Q29. Will this change the NHLBI process for CCC and DCC applications with a proposed combined budget with direct costs of $1,515,000 or more in any one year?

A29. No, it will not. Applications that involve CCC and DCC requested budgets that together exceed $1.515 million (combined) in direct costs in any given year need to go to the Large Application Panel (LAP), undergo the pre-approval process for applications with budgets of $500,000 or more in direct costs in any one year, and may still only be submitted twice a year. The letter of request must be submitted following the staff visit no later than November 15 or May 15, as applicable. This applies even if part of the costs are being shared with another IC, other organization, or company.

Q30. Are there changes to the CCC or DCC applications resulting from the change to FORMS-H?

A30. Yes, please see for further information on FORMS-H changes.


Illustrative Examples of Single-site and Multi-site Clinical Trial Proposals

Examples of Single-site Clinical Trial Proposals

  • An investigator at Medical School A proposes to use functional electrical stimulation as an intervention to prevent cardiovascular declines in acute spinal cord injury. The intervention will be conducted at Medical School A. Participants are recruited from Medical School A only.
  • An investigator at University A proposes a community based-intervention to test the value of aspirin in the primary prevention of cardiovascular disease. The university will recruit participants from 12 counties in one state for the active arm. Participants will come to University A for physical exams and to provide blood samples. Control data will be collected from medical records from individuals with appropriate medical histories in the same counties. University A will compile the data and carry out all analyses.
  • An investigator at Public Health School A in the United States is proposing to test vitamin supplementation in school age children as an intervention to prevent asthma. Healthy children between the ages of 8 and 12 are being recruited and enrolled at schools in City B, where childhood asthma is a common public health problem. The intervention is being planned and coordinated by the investigator at Public Health School A and will be overseen by local public health officials in City B. The investigator will travel periodically to City B to conduct follow-up testing and data collection.
  • A team of investigators within a unified health system that serves multiple locations (clinics) runs a trial to implement a EHR-based recruitment plan at hospitals within the health system.

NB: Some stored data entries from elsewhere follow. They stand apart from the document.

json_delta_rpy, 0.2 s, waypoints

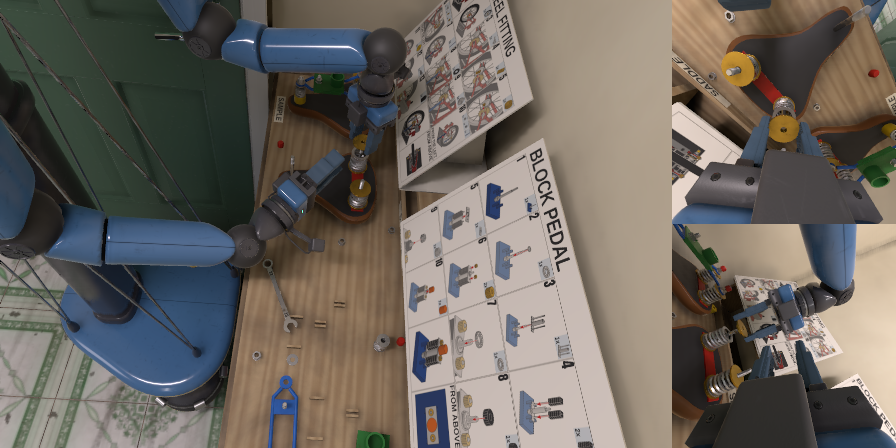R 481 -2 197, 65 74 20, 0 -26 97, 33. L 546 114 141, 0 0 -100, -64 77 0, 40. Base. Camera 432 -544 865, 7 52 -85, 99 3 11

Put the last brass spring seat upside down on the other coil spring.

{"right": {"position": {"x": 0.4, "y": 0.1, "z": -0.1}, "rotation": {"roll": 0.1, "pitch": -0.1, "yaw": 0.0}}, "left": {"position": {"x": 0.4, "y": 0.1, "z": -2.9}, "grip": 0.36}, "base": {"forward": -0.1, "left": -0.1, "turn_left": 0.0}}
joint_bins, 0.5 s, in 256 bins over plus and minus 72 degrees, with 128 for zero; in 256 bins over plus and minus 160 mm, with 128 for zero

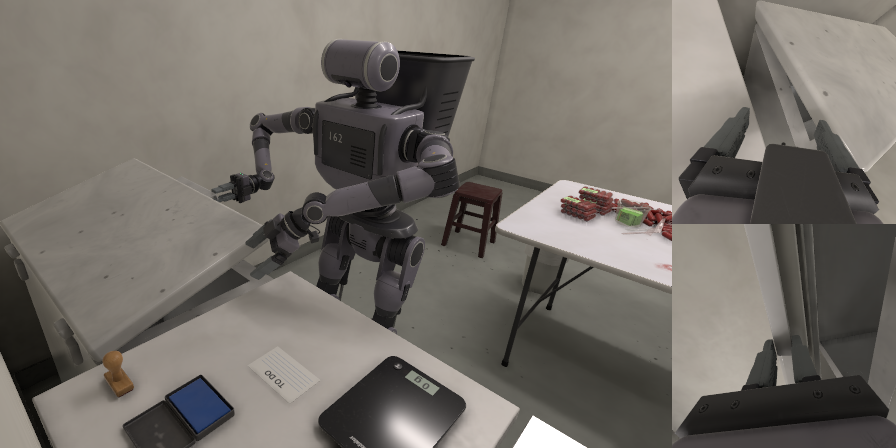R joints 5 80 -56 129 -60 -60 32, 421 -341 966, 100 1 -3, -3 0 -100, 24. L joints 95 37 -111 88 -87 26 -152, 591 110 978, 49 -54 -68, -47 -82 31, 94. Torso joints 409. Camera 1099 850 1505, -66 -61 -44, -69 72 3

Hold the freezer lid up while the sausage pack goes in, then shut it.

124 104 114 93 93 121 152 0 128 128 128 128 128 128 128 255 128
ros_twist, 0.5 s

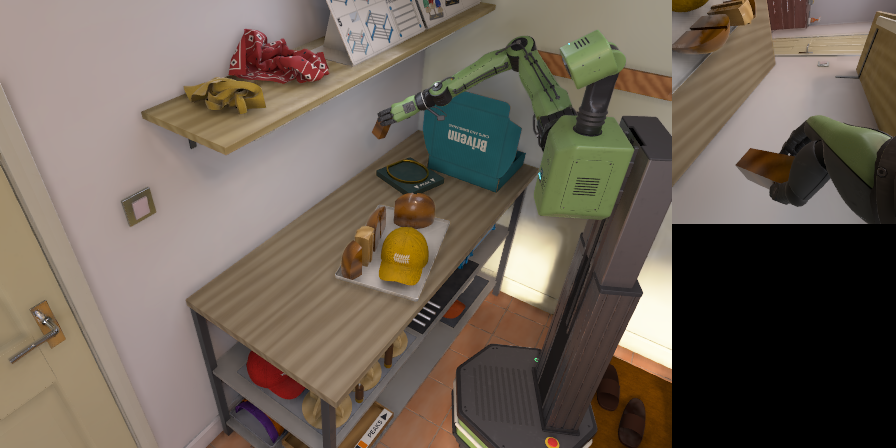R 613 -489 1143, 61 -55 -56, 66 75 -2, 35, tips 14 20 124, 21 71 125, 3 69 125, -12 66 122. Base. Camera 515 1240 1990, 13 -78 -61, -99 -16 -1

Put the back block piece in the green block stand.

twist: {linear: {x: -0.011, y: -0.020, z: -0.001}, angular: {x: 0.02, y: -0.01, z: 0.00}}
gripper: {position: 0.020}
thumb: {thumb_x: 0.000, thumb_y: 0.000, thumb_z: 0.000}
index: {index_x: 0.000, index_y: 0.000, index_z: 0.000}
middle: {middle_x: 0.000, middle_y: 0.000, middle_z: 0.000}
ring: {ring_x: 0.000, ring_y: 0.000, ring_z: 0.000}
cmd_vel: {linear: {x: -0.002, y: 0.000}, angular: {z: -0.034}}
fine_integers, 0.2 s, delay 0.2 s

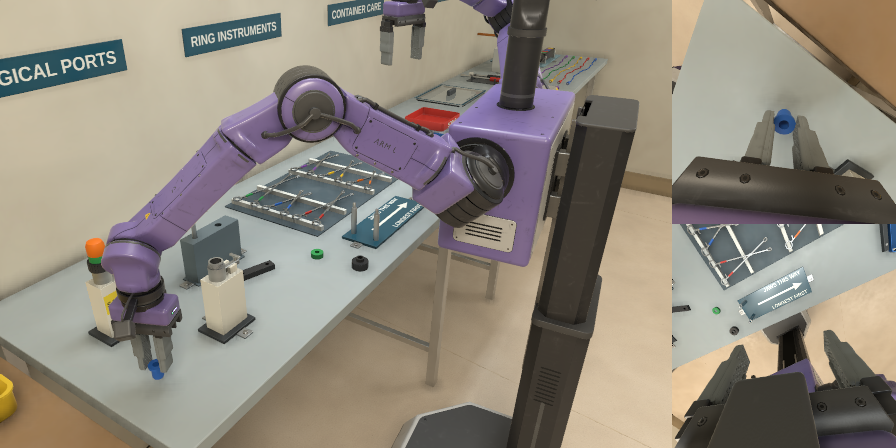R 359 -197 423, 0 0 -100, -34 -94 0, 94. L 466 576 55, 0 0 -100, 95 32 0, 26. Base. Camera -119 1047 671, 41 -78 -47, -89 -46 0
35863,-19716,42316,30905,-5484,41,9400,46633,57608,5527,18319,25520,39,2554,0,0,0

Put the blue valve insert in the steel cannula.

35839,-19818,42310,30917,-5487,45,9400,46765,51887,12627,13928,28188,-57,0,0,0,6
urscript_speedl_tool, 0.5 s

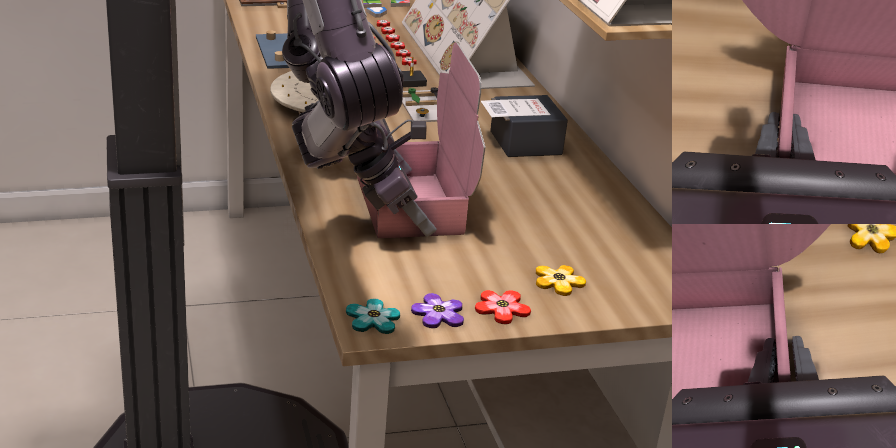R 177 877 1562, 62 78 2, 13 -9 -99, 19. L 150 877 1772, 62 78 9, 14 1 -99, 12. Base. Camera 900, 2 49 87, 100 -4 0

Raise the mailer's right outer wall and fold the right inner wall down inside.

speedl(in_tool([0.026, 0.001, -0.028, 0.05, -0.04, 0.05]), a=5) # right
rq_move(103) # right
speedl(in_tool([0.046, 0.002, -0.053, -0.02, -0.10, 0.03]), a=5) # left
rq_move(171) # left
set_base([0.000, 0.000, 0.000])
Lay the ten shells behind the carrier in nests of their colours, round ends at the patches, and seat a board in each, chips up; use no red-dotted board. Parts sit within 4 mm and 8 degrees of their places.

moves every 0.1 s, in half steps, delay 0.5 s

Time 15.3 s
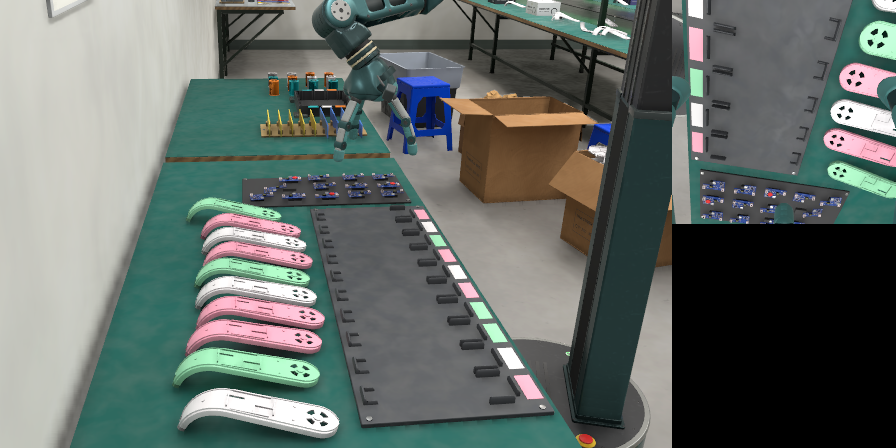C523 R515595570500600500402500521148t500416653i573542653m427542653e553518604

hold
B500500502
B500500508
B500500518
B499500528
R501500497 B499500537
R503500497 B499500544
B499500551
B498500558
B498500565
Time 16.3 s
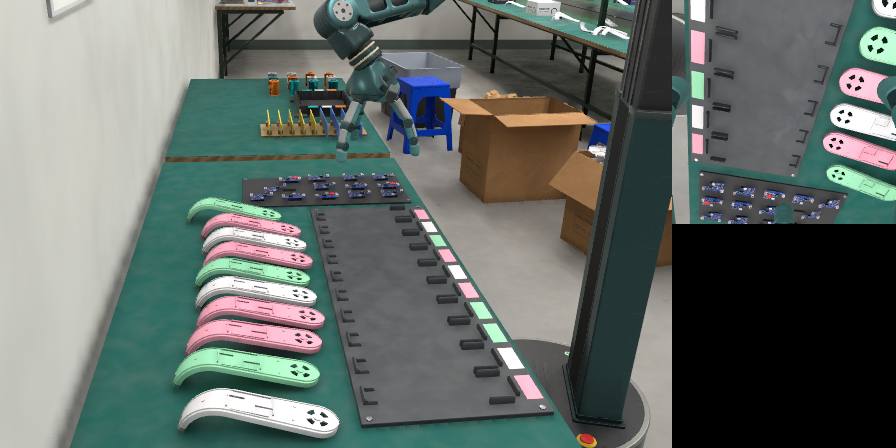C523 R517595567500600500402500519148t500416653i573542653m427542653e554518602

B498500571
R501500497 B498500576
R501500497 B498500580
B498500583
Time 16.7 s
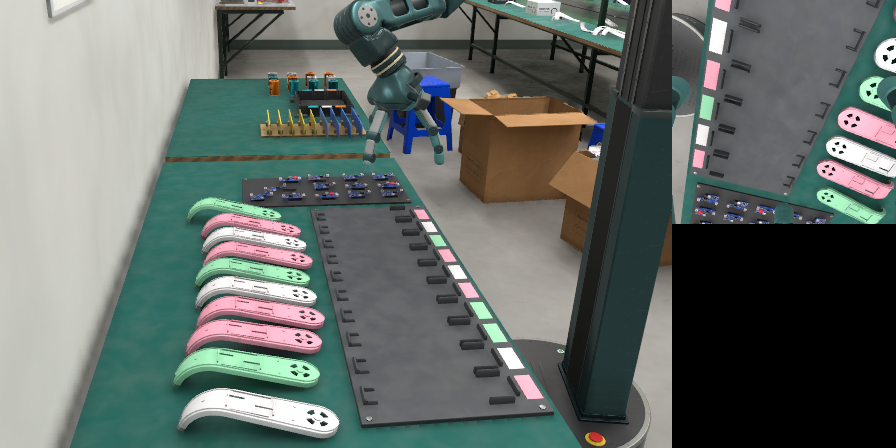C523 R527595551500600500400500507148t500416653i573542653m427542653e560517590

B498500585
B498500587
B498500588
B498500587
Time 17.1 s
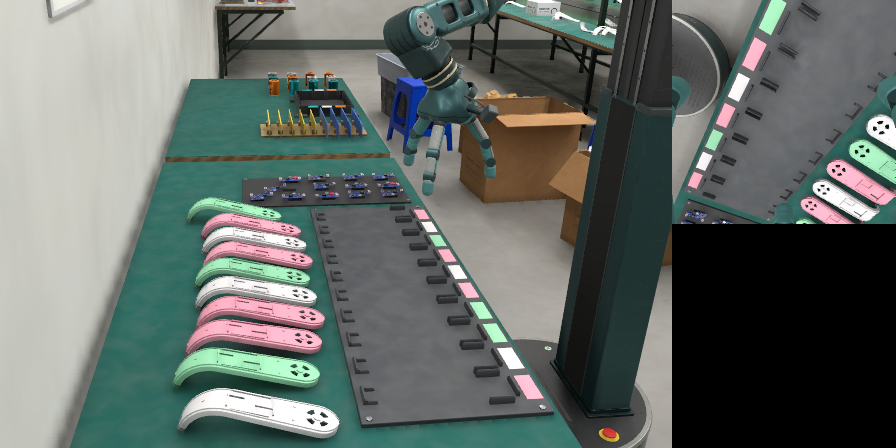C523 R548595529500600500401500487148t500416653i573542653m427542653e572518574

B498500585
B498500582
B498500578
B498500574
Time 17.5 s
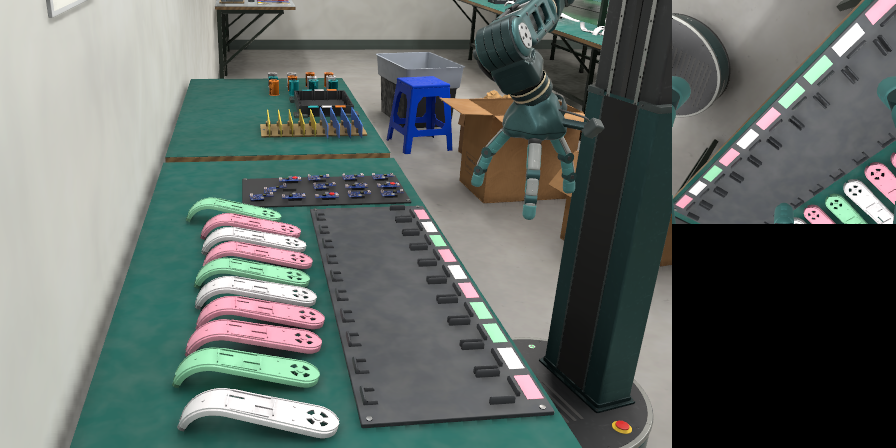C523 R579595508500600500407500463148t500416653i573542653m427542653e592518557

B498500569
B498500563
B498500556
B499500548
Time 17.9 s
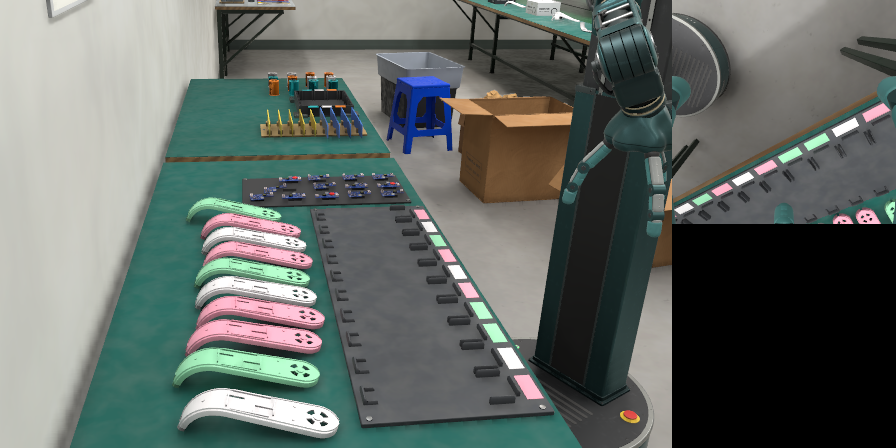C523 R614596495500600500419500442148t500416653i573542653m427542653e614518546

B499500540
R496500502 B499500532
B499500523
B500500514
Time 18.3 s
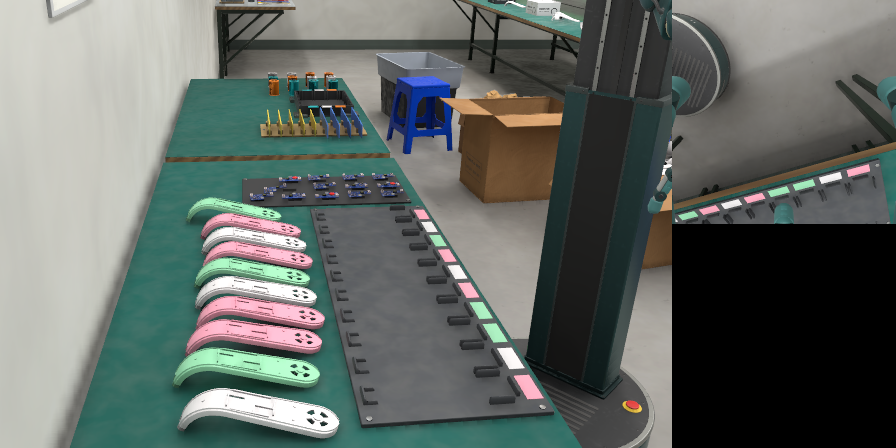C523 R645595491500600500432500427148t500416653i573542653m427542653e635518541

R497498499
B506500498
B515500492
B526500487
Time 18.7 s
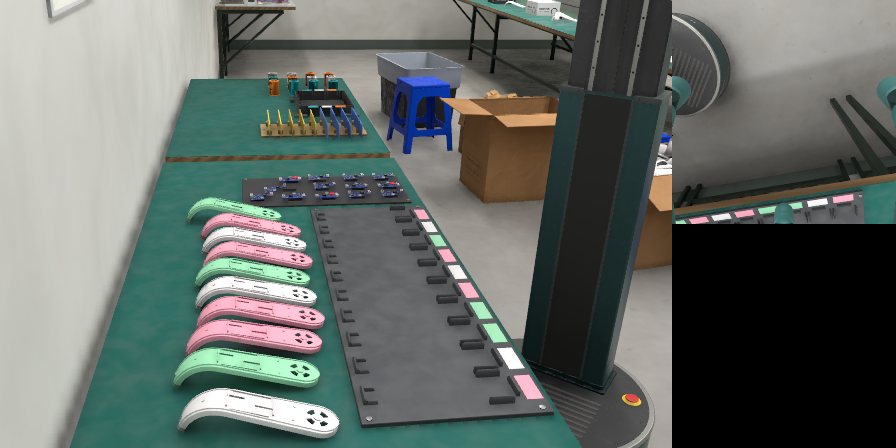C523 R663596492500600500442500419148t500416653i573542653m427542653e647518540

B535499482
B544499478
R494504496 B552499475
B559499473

Examples of Multi-site Clinical Trial Proposals

  • An investigator has developed a drug for the treatment of asthma and, under IND, proposes to conduct a Phase II trial at two medical schools. The investigator submitting the application is at Medical School A and proposes to collaborate with an investigator at Medical School B. Each investigator will recruit trial participants from the patient populations at the hospitals affiliated with their respective schools, administer the drug to participants at each hospital, and conduct trial follow-up and data collection independently. The investigators will collaborate on data analysis and publication.
  • An investigator at University A proposes to conduct a physical activity intervention under controlled conditions with the aim of improving cardiovascular function in elderly patients. Trial participants will be recruited from five university-based and independent cardiology practices in the city where the university is located. The physical activity intervention will be conducted at three physical therapy practices under the supervision of three investigators (including the lead investigator). Each investigator will monitor patients and conduct follow-up testing and data collection independently. The investigator at University A will then pool and analyze the data.
  • An investigator at Medical School A proposes to utilize a cooling device to limit the damage from acute myocardial infarction. The cooling intervention will be conducted at nine independent investigational sites (university and community hospitals). Participants will be recruited from all the investigational sites. Medical School A will coordinate the protocol, as well as collect and analyze the data originating from all nine sites.